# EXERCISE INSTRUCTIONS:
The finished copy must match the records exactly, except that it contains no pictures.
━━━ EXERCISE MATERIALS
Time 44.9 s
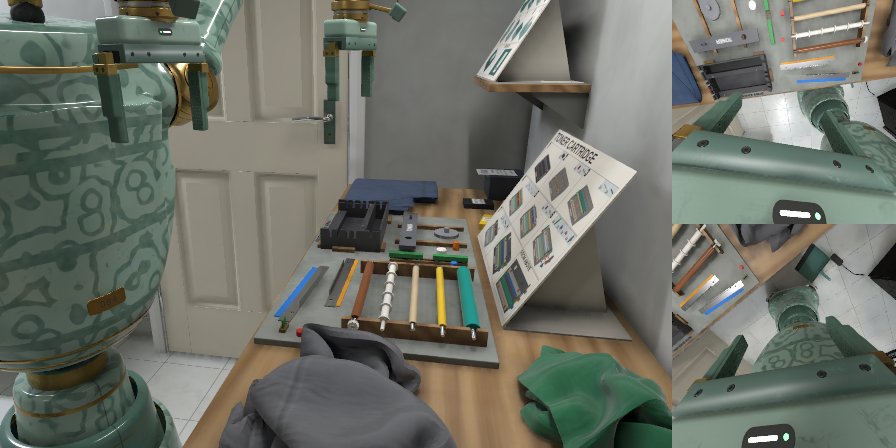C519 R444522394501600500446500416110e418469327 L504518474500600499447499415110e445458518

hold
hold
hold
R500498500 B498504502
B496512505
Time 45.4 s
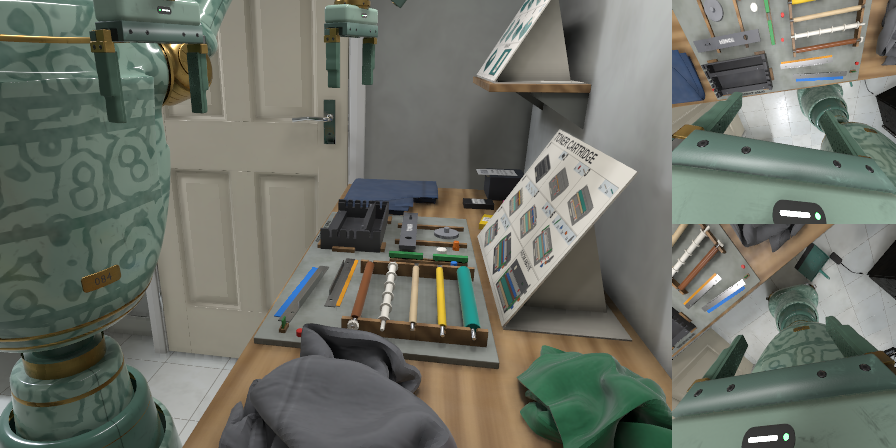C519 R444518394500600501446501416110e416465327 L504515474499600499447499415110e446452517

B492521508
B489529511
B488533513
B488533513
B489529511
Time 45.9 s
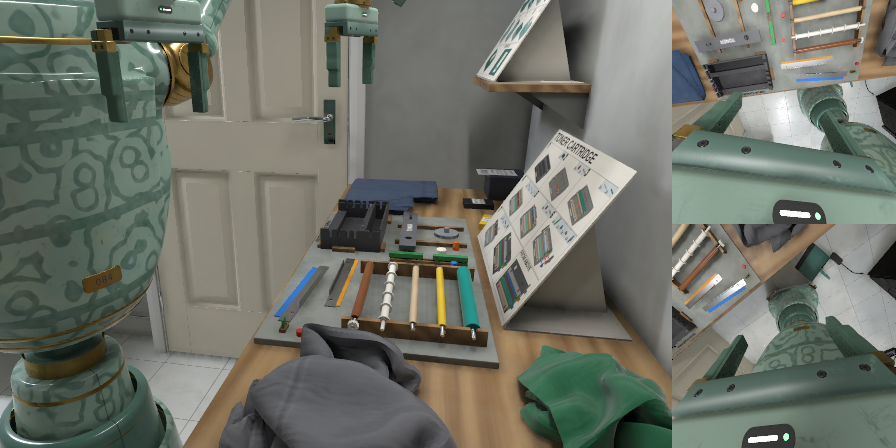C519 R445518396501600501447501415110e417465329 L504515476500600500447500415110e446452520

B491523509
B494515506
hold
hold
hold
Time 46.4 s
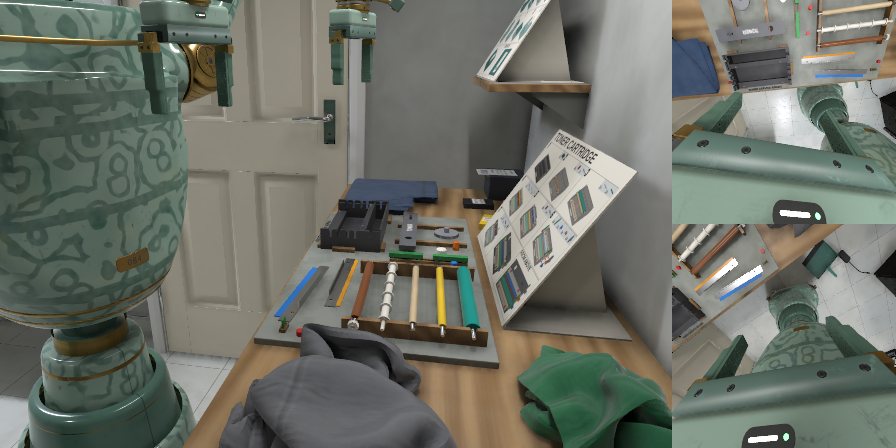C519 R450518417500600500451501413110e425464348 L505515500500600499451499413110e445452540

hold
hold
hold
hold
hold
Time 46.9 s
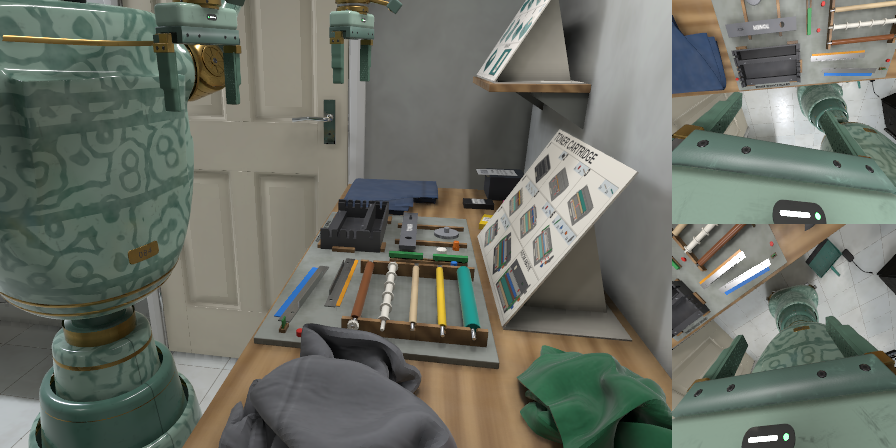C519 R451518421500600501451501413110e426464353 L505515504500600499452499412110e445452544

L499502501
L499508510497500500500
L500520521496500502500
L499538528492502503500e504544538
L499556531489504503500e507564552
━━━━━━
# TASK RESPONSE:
Time 44.9 s
C519 R444522394501600500446500416110e418469327 L504518474500600499447499415110e445458518

hold
hold
hold
R500498500 B498504502
B496512505
Time 45.4 s
C519 R444518394500600501446501416110e416465327 L504515474499600499447499415110e446452517

B492521508
B489529511
B488533513
B488533513
B489529511
Time 45.9 s
C519 R445518396501600501447501415110e417465329 L504515476500600500447500415110e446452520

B491523509
B494515506
hold
hold
hold
Time 46.4 s
C519 R450518417500600500451501413110e425464348 L505515500500600499451499413110e445452540

hold
hold
hold
hold
hold
Time 46.9 s
C519 R451518421500600501451501413110e426464353 L505515504500600499452499412110e445452544

L499502501
L499508510497500500500
L500520521496500502500
L499538528492502503500e504544538
L499556531489504503500e507564552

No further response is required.